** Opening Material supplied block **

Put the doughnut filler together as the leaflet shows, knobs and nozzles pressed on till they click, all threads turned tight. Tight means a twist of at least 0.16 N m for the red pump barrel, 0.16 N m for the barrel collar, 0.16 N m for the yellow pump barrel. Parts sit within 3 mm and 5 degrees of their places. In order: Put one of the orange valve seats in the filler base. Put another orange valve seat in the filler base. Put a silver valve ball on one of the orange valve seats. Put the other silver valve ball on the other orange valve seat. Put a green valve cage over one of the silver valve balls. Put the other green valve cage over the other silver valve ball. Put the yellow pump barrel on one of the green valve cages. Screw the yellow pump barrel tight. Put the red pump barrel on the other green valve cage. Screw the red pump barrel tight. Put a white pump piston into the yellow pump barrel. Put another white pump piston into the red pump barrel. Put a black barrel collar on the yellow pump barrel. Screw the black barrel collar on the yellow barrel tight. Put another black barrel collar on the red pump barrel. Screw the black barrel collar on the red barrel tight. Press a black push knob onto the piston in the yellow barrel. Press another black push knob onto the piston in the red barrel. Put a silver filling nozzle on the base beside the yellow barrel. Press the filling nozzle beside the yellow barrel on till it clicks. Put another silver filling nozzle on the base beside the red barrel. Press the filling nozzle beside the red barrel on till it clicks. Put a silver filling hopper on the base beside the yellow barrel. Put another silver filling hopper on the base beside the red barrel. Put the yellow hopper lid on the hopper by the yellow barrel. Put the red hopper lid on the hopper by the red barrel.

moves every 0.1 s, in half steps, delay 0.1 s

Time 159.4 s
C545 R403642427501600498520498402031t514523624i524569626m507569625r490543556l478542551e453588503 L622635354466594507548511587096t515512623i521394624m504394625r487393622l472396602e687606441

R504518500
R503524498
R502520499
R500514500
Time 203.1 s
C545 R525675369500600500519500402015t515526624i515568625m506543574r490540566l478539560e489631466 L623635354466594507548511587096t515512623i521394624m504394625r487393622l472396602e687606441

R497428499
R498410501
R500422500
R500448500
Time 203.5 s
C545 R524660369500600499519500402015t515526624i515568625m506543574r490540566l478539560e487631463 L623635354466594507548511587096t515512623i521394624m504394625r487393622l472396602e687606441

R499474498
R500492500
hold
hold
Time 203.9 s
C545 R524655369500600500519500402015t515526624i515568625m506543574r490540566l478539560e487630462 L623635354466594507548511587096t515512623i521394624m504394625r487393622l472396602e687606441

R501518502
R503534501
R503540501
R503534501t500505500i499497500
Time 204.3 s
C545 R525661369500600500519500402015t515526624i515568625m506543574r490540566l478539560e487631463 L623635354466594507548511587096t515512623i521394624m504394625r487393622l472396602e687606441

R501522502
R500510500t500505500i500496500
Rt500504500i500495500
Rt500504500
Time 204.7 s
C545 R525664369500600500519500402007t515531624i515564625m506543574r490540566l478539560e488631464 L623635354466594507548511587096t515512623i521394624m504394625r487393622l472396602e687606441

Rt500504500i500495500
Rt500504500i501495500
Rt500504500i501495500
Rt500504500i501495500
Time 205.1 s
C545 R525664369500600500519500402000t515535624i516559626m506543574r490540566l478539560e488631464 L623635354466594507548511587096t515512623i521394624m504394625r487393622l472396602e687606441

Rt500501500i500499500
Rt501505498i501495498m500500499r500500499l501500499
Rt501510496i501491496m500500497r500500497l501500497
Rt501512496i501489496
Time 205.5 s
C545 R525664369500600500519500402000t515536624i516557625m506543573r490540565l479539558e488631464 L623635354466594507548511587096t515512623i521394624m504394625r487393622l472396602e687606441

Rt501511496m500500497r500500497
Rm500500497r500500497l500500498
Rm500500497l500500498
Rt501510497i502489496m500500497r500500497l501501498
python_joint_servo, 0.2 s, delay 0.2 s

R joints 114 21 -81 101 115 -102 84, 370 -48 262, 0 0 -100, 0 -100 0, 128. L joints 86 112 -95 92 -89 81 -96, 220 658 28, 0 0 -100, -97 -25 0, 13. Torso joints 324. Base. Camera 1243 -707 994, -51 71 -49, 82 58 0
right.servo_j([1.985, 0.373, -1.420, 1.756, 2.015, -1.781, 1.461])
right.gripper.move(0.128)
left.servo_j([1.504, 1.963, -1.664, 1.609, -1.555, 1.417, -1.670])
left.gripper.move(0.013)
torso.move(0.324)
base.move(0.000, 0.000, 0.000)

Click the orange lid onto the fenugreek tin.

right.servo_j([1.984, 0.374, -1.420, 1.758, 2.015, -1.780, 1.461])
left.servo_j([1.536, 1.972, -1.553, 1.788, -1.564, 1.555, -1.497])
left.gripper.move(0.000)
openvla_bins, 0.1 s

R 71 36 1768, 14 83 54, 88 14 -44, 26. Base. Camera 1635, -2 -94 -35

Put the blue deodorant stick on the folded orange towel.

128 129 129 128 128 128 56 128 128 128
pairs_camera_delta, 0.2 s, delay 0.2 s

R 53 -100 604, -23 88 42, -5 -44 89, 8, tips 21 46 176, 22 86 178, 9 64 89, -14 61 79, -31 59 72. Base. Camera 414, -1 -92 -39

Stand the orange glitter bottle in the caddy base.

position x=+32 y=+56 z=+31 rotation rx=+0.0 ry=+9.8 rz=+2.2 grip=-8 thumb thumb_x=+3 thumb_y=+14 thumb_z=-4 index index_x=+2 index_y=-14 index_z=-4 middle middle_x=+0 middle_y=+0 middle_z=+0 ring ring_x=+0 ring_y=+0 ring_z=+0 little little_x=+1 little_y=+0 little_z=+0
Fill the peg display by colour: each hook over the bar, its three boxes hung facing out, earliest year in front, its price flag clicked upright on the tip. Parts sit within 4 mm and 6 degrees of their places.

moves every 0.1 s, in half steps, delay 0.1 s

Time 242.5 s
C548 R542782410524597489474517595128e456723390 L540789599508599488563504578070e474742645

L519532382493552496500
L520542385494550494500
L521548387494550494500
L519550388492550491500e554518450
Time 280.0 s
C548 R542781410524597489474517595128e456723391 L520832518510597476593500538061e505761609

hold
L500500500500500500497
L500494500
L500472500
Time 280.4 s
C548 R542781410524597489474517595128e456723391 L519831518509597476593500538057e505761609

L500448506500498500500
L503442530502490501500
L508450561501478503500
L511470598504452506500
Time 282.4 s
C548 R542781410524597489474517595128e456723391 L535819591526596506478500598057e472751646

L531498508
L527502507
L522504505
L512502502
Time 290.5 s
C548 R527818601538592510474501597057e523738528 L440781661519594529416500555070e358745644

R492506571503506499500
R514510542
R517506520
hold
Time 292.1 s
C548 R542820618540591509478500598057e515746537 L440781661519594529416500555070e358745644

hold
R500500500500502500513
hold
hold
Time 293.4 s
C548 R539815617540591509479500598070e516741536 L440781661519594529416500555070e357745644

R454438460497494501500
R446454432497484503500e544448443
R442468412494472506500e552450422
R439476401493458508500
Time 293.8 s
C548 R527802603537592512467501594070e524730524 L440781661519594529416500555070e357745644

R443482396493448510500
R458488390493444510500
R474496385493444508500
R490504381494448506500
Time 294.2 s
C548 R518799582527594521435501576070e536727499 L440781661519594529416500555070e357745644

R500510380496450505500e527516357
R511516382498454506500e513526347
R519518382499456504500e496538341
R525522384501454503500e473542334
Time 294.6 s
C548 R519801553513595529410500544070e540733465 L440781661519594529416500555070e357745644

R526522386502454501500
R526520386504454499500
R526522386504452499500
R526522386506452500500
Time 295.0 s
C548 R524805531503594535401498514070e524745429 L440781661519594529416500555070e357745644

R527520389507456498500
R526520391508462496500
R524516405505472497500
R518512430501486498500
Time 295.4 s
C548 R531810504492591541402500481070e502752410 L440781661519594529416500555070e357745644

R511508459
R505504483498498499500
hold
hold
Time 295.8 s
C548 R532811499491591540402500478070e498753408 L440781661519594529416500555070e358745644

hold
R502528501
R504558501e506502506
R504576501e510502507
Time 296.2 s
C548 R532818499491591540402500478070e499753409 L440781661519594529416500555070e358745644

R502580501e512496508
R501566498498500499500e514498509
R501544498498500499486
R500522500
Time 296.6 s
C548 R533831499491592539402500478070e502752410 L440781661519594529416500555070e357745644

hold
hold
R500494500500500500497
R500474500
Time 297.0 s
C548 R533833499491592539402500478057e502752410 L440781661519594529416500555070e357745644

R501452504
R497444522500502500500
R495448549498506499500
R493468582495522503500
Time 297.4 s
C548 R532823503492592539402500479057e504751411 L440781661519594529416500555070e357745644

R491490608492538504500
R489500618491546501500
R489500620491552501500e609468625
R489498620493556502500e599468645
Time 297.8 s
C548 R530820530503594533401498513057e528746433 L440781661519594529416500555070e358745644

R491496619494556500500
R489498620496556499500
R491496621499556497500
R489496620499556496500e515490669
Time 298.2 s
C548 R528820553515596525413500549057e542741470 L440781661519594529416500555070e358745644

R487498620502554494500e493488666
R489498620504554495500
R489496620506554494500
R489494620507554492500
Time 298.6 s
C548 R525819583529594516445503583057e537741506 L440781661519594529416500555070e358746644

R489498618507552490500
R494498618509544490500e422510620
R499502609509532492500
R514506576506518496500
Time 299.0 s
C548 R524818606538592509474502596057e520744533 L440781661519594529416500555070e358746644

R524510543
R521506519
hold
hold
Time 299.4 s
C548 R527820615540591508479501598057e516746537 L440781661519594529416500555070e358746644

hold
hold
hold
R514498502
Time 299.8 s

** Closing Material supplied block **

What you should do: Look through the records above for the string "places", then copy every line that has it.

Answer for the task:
Put the doughnut filler together as the leaflet shows, knobs and nozzles pressed on till they click, all threads turned tight. Tight means a twist of at least 0.16 N m for the red pump barrel, 0.16 N m for the barrel collar, 0.16 N m for the yellow pump barrel. Parts sit within 3 mm and 5 degrees of their places. In order: Put one of the orange valve seats in the filler base. Put another orange valve seat in the filler base. Put a silver valve ball on one of the orange valve seats. Put the other silver valve ball on the other orange valve seat. Put a green valve cage over one of the silver valve balls. Put the other green valve cage over the other silver valve ball. Put the yellow pump barrel on one of the green valve cages. Screw the yellow pump barrel tight. Put the red pump barrel on the other green valve cage. Screw the red pump barrel tight. Put a white pump piston into the yellow pump barrel. Put another white pump piston into the red pump barrel. Put a black barrel collar on the yellow pump barrel. Screw the black barrel collar on the yellow barrel tight. Put another black barrel collar on the red pump barrel. Screw the black barrel collar on the red barrel tight. Press a black push knob onto the piston in the yellow barrel. Press another black push knob onto the piston in the red barrel. Put a silver filling nozzle on the base beside the yellow barrel. Press the filling nozzle beside the yellow barrel on till it clicks. Put another silver filling nozzle on the base beside the red barrel. Press the filling nozzle beside the red barrel on till it clicks. Put a silver filling hopper on the base beside the yellow barrel. Put another silver filling hopper on the base beside the red barrel. Put the yellow hopper lid on the hopper by the yellow barrel. Put the red hopper lid on the hopper by the red barrel.
Fill the peg display by colour: each hook over the bar, its three boxes hung facing out, earliest year in front, its price flag clicked upright on the tip. Parts sit within 4 mm and 6 degrees of their places.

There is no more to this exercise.